Deleting nested array entries in a DataFrame (JSON

2019-08-21 06:52发布

问题:

I read in a DataFrame with a huge file holding on each line of it a JSON object as follows:

{
  "userId": "12345",
  "vars": {
    "test_group": "group1",
    "brand": "xband"
  },
  "modules": [
    {
      "id": "New"
    },
    {
      "id": "Default"
    },
    {
      "id": "BestValue"
    },
    {
      "id": "Rating"
    },
    {
      "id": "DeliveryMin"
    },
    {
      "id": "Distance"
    }
  ]
}

How could I manipulate in such way the DataFrame, to keep only the module with id="Default" ? How to just delete all the other, if id does not equal "Default"?

回答1:

As you said you have json format given in question in each line as

{"userId":"12345","vars":{"test_group":"group1","brand":"xband"},"modules":[{"id":"New"},{"id":"Default"},{"id":"BestValue"},{"id":"Rating"},{"id":"DeliveryMin"},{"id":"Distance"}]}
{"userId":"12345","vars":{"test_group":"group1","brand":"xband"},"modules":[{"id":"New"},{"id":"Default"},{"id":"BestValue"},{"id":"Rating"},{"id":"DeliveryMin"},{"id":"Distance"}]}

If thats true then you can use sqlContext's json api to read the json file to dataframe as below

val df = sqlContext.read.json("path to json file")

which should give you dataframe as

+--------------------------------------------------------------------+------+--------------+
|modules                                                             |userId|vars          |
+--------------------------------------------------------------------+------+--------------+
|[[New], [Default], [BestValue], [Rating], [DeliveryMin], [Distance]]|12345 |[xband,group1]|
|[[New], [Default], [BestValue], [Rating], [DeliveryMin], [Distance]]|12345 |[xband,group1]|
+--------------------------------------------------------------------+------+--------------+

and schema be

root
 |-- modules: array (nullable = true)
 |    |-- element: struct (containsNull = true)
 |    |    |-- id: string (nullable = true)
 |-- userId: string (nullable = true)
 |-- vars: struct (nullable = true)
 |    |-- brand: string (nullable = true)
 |    |-- test_group: string (nullable = true)

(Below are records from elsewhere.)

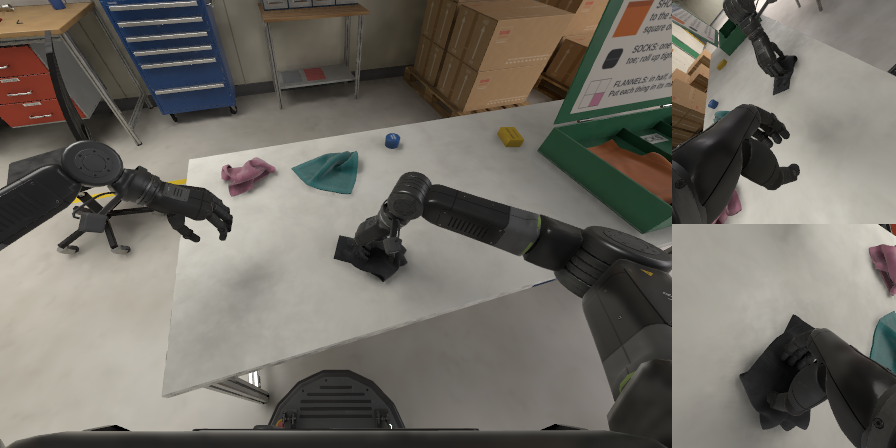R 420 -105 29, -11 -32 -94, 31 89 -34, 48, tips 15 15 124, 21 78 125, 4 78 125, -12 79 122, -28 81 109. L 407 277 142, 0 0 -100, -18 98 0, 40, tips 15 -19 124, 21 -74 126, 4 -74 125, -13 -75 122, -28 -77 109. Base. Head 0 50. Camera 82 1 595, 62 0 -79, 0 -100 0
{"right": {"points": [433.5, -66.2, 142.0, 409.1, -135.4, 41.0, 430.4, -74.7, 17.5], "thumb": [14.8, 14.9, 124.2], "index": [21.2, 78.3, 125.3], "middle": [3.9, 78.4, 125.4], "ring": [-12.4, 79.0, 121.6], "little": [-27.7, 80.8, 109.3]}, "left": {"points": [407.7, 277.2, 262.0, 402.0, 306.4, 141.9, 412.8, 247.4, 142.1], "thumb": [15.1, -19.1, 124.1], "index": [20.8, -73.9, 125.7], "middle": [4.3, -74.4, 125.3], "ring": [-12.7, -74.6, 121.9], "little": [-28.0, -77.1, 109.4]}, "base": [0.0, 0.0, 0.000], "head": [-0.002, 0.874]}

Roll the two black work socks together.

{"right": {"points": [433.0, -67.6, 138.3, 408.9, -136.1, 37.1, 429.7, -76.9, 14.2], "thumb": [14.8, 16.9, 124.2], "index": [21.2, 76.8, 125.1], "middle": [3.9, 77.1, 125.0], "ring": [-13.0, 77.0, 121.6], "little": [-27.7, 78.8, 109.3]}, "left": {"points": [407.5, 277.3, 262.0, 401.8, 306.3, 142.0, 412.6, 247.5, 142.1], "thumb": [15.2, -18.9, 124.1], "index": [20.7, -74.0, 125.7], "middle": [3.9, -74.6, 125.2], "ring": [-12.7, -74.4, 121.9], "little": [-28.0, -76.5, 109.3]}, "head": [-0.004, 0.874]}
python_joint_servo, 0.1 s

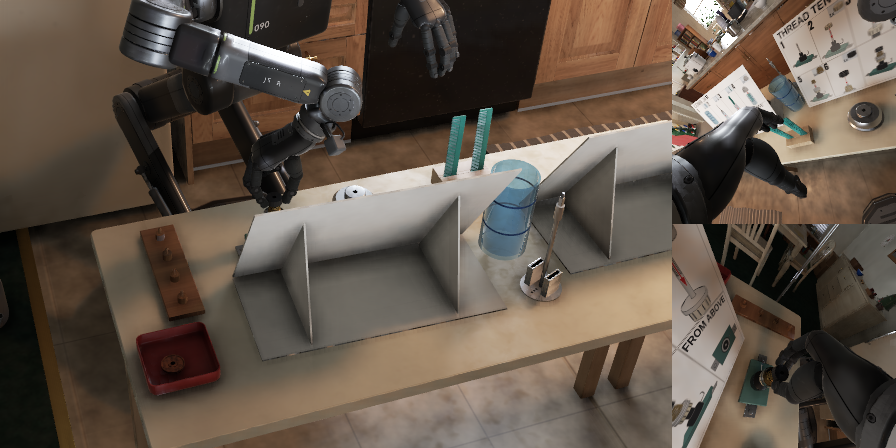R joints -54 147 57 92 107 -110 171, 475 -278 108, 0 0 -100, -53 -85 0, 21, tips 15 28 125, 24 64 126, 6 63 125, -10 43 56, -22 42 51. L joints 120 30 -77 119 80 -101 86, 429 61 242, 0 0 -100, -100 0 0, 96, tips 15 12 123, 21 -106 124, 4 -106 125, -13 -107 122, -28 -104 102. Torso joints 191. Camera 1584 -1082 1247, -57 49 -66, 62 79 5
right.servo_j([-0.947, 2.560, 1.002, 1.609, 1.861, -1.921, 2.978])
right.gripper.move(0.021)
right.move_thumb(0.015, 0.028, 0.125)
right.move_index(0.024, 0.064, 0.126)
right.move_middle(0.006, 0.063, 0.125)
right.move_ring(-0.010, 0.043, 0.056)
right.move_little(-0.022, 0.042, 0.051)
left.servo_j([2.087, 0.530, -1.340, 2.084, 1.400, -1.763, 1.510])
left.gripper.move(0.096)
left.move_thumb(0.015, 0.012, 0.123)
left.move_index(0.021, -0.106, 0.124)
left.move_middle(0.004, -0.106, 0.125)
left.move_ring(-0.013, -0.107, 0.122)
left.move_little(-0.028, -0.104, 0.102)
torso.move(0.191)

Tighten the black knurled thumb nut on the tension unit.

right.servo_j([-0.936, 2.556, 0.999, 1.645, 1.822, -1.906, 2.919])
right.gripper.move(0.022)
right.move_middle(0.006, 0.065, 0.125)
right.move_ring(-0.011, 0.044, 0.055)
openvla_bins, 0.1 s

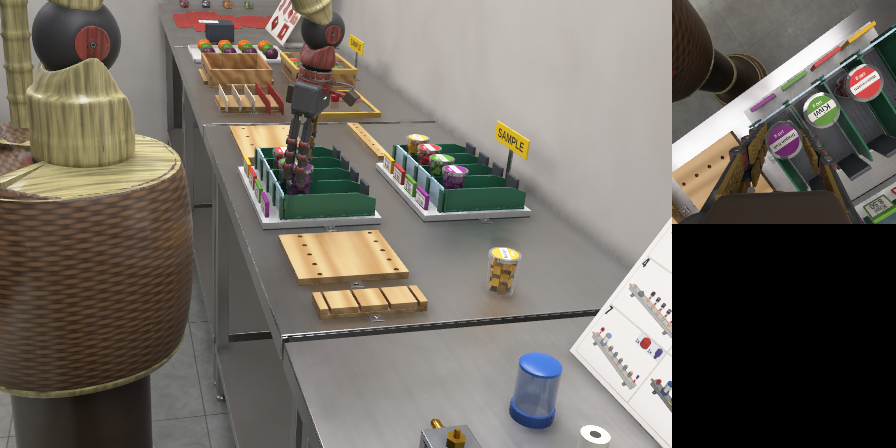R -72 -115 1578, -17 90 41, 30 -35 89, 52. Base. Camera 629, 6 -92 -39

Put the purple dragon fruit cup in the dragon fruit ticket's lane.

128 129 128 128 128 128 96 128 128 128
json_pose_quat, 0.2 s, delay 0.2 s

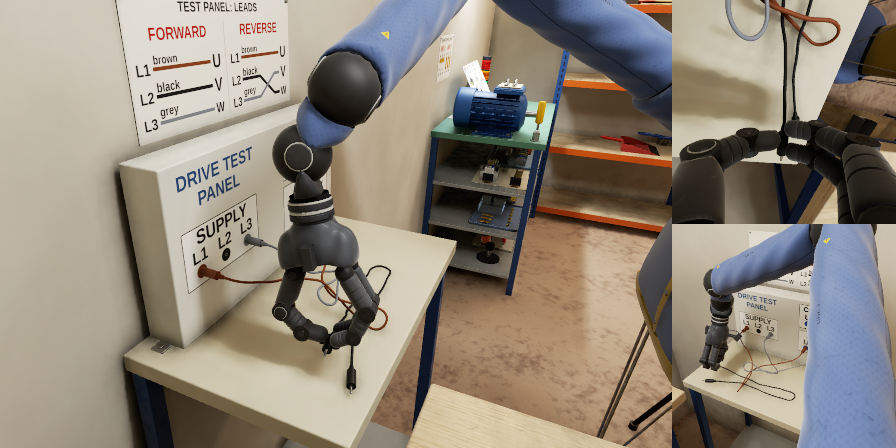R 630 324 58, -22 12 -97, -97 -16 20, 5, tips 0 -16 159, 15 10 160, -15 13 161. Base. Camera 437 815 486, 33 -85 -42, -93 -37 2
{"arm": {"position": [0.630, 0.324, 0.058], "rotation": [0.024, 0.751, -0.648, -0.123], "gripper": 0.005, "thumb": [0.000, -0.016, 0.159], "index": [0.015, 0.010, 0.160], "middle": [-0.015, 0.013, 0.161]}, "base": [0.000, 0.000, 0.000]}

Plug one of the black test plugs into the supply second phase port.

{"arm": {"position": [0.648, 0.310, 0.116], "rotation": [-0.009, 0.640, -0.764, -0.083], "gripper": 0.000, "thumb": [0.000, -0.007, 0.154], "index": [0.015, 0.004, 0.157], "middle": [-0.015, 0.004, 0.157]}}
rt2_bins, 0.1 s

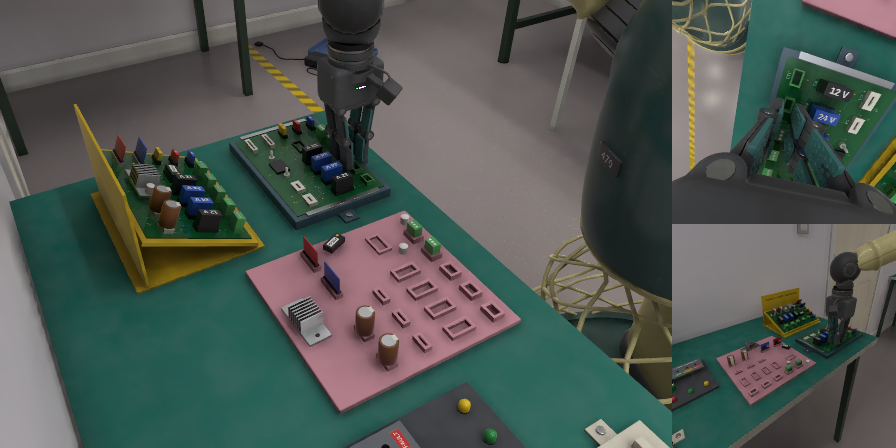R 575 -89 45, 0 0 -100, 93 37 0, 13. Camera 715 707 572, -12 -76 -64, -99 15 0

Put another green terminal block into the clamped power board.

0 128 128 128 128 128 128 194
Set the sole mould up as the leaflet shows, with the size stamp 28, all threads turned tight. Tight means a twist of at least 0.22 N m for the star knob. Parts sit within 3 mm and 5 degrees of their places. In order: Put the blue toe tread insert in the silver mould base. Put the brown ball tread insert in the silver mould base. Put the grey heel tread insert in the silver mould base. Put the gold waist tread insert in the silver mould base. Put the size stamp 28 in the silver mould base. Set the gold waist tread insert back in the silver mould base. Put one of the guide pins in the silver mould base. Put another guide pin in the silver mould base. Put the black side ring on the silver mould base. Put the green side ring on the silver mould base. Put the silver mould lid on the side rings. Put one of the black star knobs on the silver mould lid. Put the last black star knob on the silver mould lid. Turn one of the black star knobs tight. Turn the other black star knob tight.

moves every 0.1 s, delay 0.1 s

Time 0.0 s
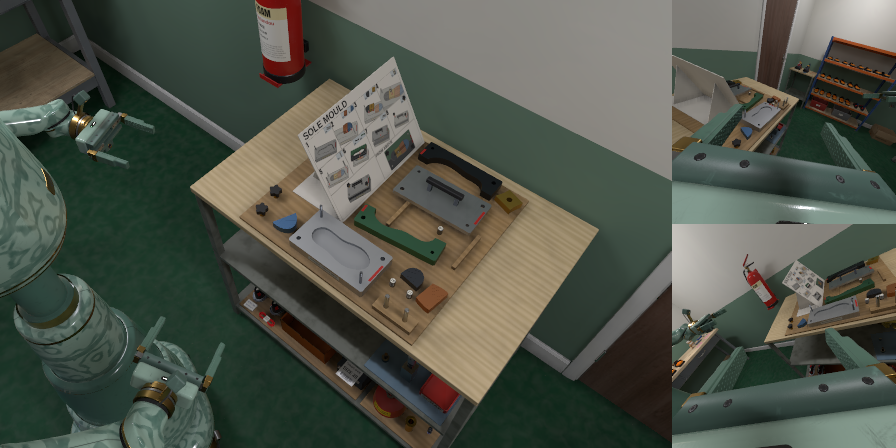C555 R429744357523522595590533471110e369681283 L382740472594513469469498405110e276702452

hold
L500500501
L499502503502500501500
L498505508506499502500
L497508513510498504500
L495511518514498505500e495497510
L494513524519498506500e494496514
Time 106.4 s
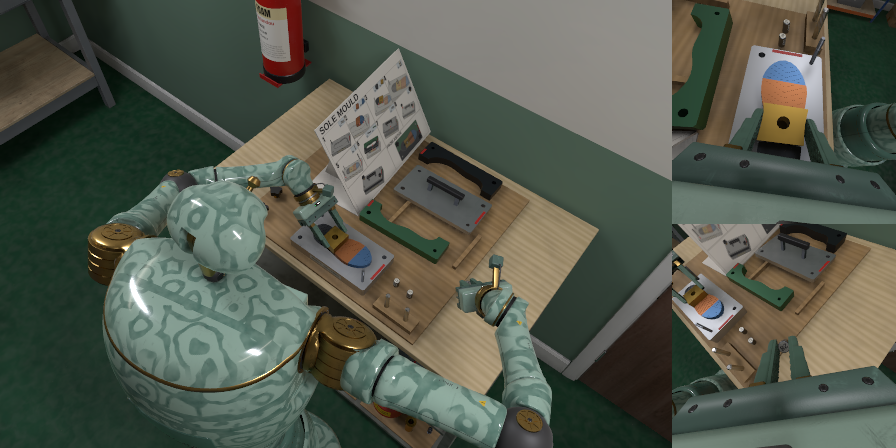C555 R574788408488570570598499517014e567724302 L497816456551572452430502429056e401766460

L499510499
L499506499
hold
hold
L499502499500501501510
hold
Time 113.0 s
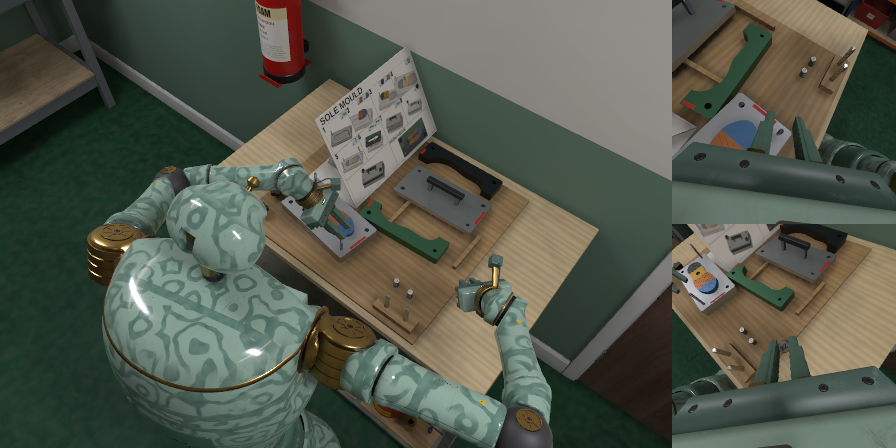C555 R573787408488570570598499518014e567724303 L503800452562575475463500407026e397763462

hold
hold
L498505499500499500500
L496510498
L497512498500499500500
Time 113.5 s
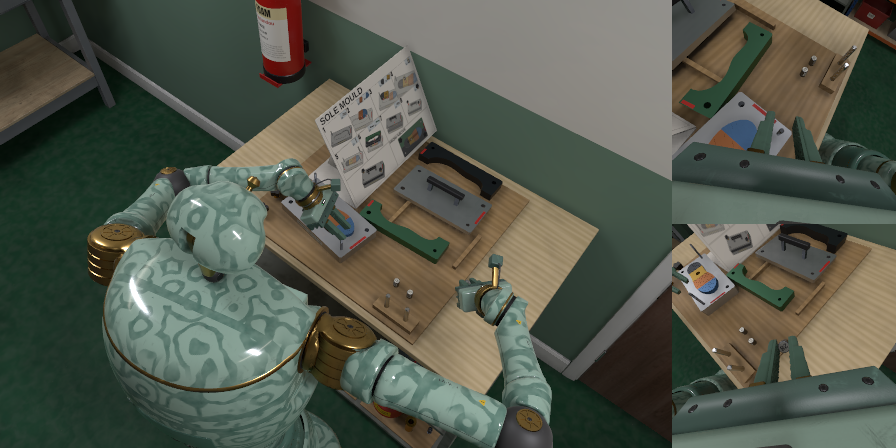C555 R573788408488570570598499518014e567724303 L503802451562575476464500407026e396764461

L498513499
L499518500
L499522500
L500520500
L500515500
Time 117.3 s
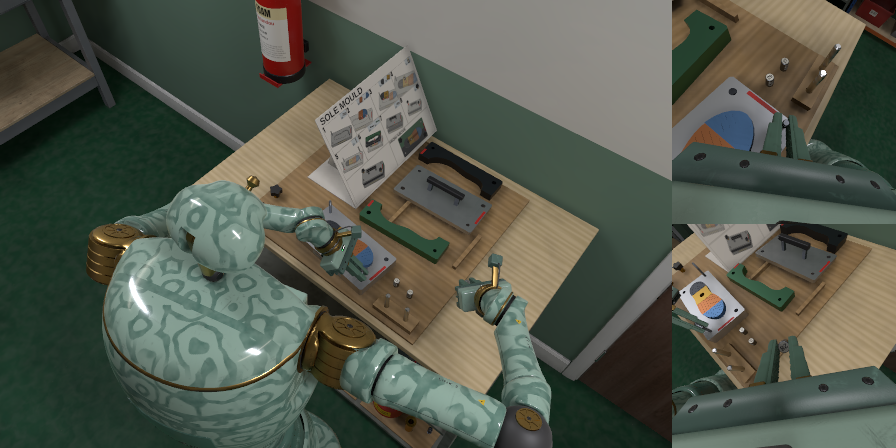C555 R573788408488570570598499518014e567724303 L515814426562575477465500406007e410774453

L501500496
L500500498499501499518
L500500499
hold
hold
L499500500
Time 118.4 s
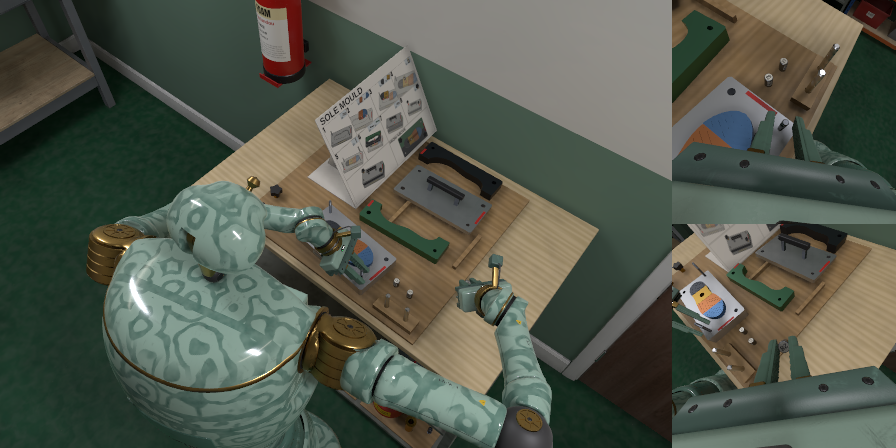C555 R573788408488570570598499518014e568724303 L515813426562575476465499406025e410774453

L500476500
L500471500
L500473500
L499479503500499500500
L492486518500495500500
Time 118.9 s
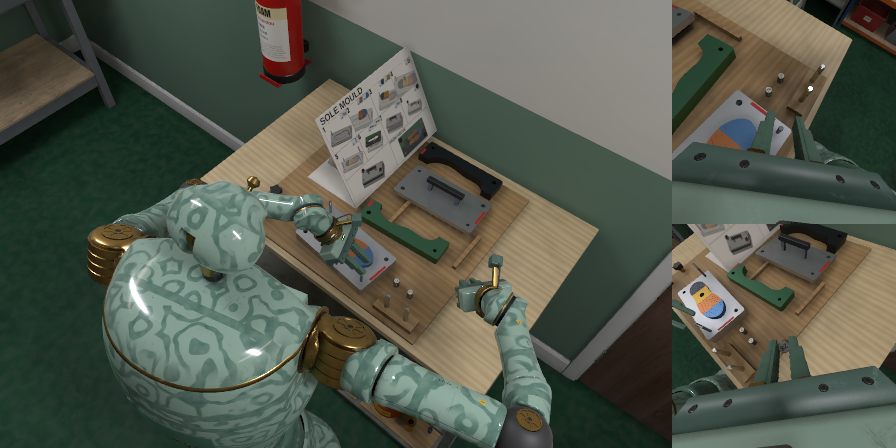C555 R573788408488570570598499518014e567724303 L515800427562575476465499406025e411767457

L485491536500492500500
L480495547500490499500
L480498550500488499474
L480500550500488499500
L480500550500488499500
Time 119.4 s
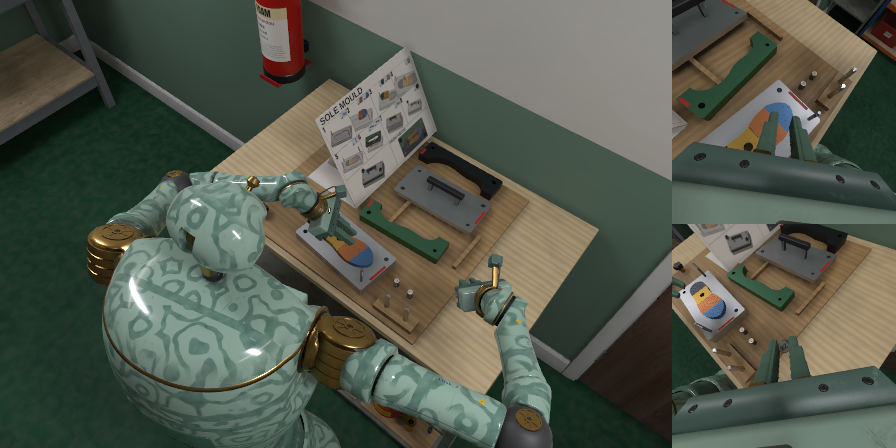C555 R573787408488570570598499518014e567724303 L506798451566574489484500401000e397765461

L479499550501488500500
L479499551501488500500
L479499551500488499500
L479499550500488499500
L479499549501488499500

Final step would be to filter only the modules.id with Default as value

val finaldf = df.withColumn("modules", explode($"modules.id"))
    .filter($"modules" === "Default")

which should give you

+-------+------+--------------+
|modules|userId|vars          |
+-------+------+--------------+
|Default|12345 |[xband,group1]|
|Default|12345 |[xband,group1]|
+-------+------+--------------+

I hope the answer is helpful

Updated

this would create json as

{"modules":"Default","userId":"12345","vars":{"brand":"xband","test_group":"group1"}}
{"modules":"Default","userId":"12345","vars":{"brand":"xband","test_group":"group1"}}

But if your requirement is to get as below

{"modules":{"id":"Default"},"userId":"12345","vars":{"brand":"xband","test_group":"group1"}}
{"modules":{"id":"Default"},"userId":"12345","vars":{"brand":"xband","test_group":"group1"}}

You should be exploding the modules and not modules.id

val finaldf = df.withColumn("modules", explode($"modules"))
    .filter($"modules.id" === "Default")